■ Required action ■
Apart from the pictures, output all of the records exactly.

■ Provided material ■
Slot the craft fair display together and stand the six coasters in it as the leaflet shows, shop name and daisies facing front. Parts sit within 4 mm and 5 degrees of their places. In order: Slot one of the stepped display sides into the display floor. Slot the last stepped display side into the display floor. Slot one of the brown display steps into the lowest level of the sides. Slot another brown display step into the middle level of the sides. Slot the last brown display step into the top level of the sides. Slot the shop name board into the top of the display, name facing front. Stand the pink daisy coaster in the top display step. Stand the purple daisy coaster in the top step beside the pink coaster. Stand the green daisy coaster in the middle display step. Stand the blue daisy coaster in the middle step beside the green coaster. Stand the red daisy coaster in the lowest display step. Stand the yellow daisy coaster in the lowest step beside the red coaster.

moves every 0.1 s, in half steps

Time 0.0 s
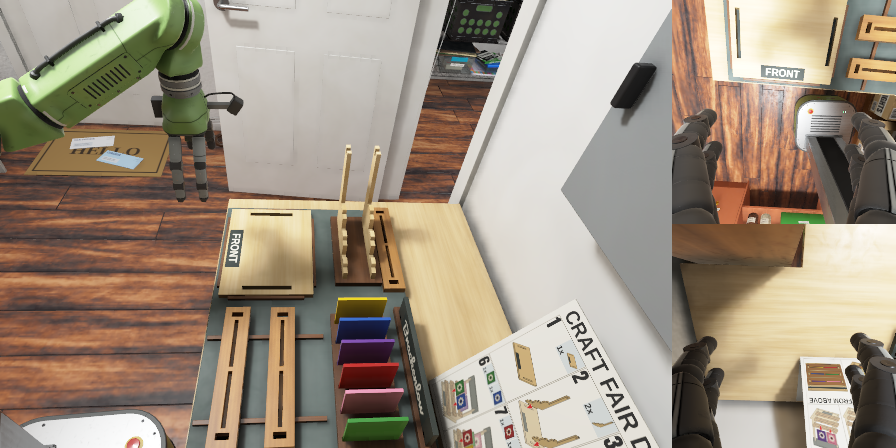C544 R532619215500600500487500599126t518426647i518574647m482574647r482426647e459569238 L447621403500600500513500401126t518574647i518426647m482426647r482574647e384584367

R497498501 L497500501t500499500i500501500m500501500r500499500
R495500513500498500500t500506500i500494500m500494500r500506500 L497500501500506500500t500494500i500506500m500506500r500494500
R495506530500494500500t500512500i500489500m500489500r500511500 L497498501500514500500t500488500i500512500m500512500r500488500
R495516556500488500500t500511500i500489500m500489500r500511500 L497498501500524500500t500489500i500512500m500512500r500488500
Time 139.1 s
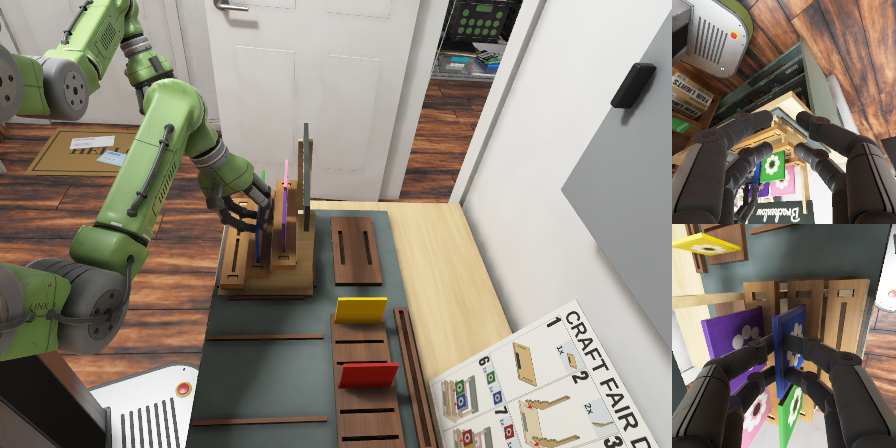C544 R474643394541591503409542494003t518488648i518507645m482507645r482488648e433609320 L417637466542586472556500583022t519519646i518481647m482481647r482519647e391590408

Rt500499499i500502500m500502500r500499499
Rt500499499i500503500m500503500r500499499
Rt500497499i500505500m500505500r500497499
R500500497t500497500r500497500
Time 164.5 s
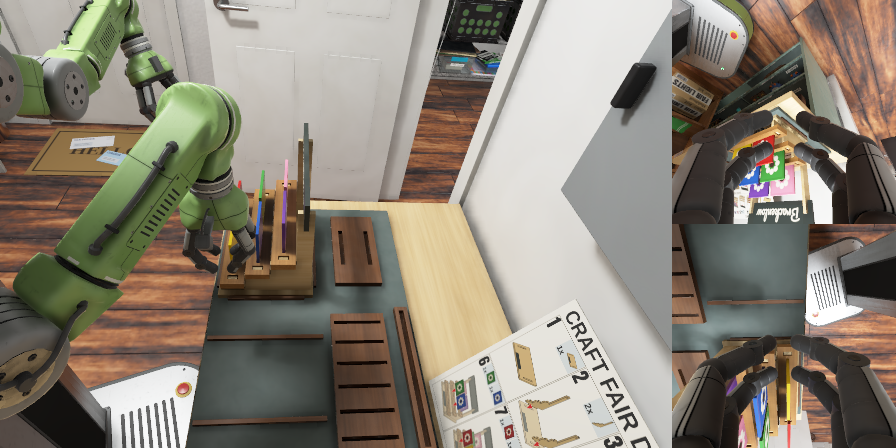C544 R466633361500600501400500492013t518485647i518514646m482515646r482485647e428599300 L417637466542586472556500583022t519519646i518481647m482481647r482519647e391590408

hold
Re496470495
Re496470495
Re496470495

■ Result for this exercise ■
Slot the craft fair display together and stand the six coasters in it as the leaflet shows, shop name and daisies facing front. Parts sit within 4 mm and 5 degrees of their places. In order: Slot one of the stepped display sides into the display floor. Slot the last stepped display side into the display floor. Slot one of the brown display steps into the lowest level of the sides. Slot another brown display step into the middle level of the sides. Slot the last brown display step into the top level of the sides. Slot the shop name board into the top of the display, name facing front. Stand the pink daisy coaster in the top display step. Stand the purple daisy coaster in the top step beside the pink coaster. Stand the green daisy coaster in the middle display step. Stand the blue daisy coaster in the middle step beside the green coaster. Stand the red daisy coaster in the lowest display step. Stand the yellow daisy coaster in the lowest step beside the red coaster.

moves every 0.1 s, in half steps

Time 0.0 s
C544 R532619215500600500487500599126t518426647i518574647m482574647r482426647e459569238 L447621403500600500513500401126t518574647i518426647m482426647r482574647e384584367

R497498501 L497500501t500499500i500501500m500501500r500499500
R495500513500498500500t500506500i500494500m500494500r500506500 L497500501500506500500t500494500i500506500m500506500r500494500
R495506530500494500500t500512500i500489500m500489500r500511500 L497498501500514500500t500488500i500512500m500512500r500488500
R495516556500488500500t500511500i500489500m500489500r500511500 L497498501500524500500t500489500i500512500m500512500r500488500
Time 139.1 s
C544 R474643394541591503409542494003t518488648i518507645m482507645r482488648e433609320 L417637466542586472556500583022t519519646i518481647m482481647r482519647e391590408

Rt500499499i500502500m500502500r500499499
Rt500499499i500503500m500503500r500499499
Rt500497499i500505500m500505500r500497499
R500500497t500497500r500497500
Time 164.5 s
C544 R466633361500600501400500492013t518485647i518514646m482515646r482485647e428599300 L417637466542586472556500583022t519519646i518481647m482481647r482519647e391590408

hold
Re496470495
Re496470495
Re496470495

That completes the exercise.